No obstante, los inconvenientes señalados hasta ahora coinciden con los que ya indicó en su momento el propio Miller, las altas temperaturas que se alcanzan en tales surtidores submarinos destruirían las mismas moléculas que deberían formar cuando estas volvieran a circular junto a la fuente de calor. Ningún compuesto biológico soportaría este continuo cambio térmico.
La última y más reciente teoría la propuso el químico escocés A. G. Cairns-Smith, al sugerir que la vida habría podido aparecer en la Tierra primitiva a partir de las moléculas de la arcilla. La estructura cristalina de esta sustancia posee la suficiente complejidad como para actuar de molde para otras moléculas que hubieran podido ser las antecesoras químicas de las biomoléculas. De nuevo, el inconveniente principal es la poca información que posee la arcilla. Sus moléculas son complejas, pero muy repetitivas. Estamos otra vez ante el ejemplo de El Quijote, mucho orden pero poca información. No obstante, las moléculas de los seres vivos son mensajes que contienen una gran información. Cualquier arcilla que sirviera de molde a una primera molécula viva debería haber tenido también mucha información, y esto no se observa en ningún barro actual.

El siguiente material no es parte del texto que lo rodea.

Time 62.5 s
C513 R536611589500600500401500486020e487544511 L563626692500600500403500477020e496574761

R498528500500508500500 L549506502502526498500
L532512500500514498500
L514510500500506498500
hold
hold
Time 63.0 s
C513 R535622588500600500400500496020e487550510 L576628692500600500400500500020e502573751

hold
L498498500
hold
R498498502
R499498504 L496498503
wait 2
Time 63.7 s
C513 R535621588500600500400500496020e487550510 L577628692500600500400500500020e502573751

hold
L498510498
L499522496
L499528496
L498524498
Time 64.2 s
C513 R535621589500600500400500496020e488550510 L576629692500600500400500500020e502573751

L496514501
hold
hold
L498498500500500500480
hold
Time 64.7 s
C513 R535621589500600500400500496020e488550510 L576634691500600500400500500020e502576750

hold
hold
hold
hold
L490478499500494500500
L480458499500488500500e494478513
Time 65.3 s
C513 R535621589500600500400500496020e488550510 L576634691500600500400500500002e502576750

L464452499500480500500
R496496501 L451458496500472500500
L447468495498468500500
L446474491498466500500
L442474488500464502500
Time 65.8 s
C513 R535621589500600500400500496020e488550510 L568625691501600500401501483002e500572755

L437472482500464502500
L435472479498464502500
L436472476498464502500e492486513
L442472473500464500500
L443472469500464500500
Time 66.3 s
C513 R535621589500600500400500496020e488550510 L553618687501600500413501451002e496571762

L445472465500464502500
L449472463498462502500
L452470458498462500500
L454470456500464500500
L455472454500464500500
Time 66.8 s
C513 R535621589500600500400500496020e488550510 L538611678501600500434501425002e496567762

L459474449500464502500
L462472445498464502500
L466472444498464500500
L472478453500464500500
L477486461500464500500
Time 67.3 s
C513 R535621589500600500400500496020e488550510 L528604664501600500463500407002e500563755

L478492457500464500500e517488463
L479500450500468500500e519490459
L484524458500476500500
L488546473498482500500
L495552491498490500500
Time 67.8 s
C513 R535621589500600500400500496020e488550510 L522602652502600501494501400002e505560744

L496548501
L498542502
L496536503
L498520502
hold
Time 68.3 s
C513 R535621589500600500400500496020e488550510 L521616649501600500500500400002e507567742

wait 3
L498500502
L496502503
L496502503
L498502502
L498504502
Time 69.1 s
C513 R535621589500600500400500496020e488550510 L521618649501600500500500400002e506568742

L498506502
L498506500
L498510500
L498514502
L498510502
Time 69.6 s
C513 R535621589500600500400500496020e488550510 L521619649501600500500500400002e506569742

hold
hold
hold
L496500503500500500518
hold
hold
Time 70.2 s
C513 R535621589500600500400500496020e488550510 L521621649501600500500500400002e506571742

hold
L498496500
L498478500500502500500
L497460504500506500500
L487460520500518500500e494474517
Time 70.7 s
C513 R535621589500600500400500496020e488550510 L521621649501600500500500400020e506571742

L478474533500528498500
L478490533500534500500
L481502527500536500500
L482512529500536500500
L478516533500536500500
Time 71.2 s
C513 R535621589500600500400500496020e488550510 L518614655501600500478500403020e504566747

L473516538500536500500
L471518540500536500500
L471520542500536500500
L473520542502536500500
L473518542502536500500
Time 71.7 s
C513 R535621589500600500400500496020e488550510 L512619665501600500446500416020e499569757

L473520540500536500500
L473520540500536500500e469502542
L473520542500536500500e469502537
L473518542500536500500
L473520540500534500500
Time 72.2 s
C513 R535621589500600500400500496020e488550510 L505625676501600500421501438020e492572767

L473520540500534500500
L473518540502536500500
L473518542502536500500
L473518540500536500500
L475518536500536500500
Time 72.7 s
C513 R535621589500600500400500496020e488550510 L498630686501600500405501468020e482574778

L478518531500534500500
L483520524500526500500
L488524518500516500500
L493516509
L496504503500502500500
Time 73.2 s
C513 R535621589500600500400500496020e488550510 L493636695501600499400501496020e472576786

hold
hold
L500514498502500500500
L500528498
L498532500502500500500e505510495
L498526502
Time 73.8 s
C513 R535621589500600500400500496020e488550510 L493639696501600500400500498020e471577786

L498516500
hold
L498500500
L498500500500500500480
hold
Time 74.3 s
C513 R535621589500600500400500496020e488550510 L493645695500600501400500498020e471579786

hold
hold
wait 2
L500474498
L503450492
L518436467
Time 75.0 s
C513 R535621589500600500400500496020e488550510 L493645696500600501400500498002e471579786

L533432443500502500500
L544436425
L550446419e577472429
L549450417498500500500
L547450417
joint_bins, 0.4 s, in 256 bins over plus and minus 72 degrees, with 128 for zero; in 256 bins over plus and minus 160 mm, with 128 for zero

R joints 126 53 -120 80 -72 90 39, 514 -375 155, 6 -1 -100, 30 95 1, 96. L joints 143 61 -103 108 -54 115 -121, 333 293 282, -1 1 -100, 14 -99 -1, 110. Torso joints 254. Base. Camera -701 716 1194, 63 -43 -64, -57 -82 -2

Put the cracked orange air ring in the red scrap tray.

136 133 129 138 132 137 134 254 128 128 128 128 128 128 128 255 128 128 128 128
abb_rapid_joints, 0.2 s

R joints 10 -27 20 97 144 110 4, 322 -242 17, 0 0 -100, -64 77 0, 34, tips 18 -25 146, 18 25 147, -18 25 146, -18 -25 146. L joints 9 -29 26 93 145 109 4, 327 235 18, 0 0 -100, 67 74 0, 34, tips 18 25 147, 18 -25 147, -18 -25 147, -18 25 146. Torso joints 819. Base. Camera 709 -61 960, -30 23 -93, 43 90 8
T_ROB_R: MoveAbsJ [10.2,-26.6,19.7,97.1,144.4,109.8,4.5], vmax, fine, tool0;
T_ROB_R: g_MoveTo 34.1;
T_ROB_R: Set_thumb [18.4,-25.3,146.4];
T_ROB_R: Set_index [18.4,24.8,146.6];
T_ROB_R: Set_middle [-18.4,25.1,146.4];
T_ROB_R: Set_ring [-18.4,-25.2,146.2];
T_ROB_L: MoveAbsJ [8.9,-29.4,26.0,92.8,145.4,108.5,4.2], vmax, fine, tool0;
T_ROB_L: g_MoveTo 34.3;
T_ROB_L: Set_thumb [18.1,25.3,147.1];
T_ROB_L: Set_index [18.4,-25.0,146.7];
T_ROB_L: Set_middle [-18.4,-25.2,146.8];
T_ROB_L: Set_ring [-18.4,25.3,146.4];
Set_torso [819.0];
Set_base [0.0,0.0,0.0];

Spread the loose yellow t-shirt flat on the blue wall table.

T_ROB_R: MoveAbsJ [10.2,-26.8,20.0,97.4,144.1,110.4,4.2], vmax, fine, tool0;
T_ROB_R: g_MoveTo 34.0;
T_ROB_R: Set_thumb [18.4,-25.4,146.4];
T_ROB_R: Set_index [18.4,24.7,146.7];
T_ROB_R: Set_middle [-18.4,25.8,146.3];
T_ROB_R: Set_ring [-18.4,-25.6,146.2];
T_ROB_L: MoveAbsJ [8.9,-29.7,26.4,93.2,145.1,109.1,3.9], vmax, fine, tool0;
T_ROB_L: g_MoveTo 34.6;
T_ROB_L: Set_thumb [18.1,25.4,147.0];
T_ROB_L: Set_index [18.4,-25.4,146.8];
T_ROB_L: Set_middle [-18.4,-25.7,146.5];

La conclusión al problema del origen de la vida por medios exclusivamente naturales es que después de casi medio siglo de experimentos e investigaciones solamente se ha podido llegar a una auténtica y sincera confesión de ignorancia. Nadie sabe a ciencia cierta cómo pudo producirse. Llegado este punto cabe la siguiente reflexión: si no se ha descubierto el origen químico de la vida por medios naturales después de tantos años de estudio, si no parece haber una explicación natural al problema, ¿no es tiempo ya de que se contemple la explicación sobrenatural? ¿Acaso no apunta todo esto en la dirección inequívoca de Dios? La ciencia actual no le cierra la puerta al Dios Creador del que habla la Biblia, sino que se la abre de par en par. Los nuevos descubrimientos vienen a confirmar que la fe de los cristianos tiene unos fundamentos sólidos y no es un salto a ciegas en el vacío, como algunos pretenden.